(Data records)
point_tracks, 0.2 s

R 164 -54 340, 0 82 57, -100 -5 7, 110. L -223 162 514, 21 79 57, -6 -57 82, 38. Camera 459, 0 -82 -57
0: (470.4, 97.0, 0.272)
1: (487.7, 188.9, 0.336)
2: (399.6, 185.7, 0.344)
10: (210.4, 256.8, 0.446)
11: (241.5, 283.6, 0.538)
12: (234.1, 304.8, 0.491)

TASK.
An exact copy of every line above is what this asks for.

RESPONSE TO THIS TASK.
point_tracks, 0.2 s

R 164 -54 340, 0 82 57, -100 -5 7, 110. L -223 162 514, 21 79 57, -6 -57 82, 38. Camera 459, 0 -82 -57
0: (470.4, 97.0, 0.272)
1: (487.7, 188.9, 0.336)
2: (399.6, 185.7, 0.344)
10: (210.4, 256.8, 0.446)
11: (241.5, 283.6, 0.538)
12: (234.1, 304.8, 0.491)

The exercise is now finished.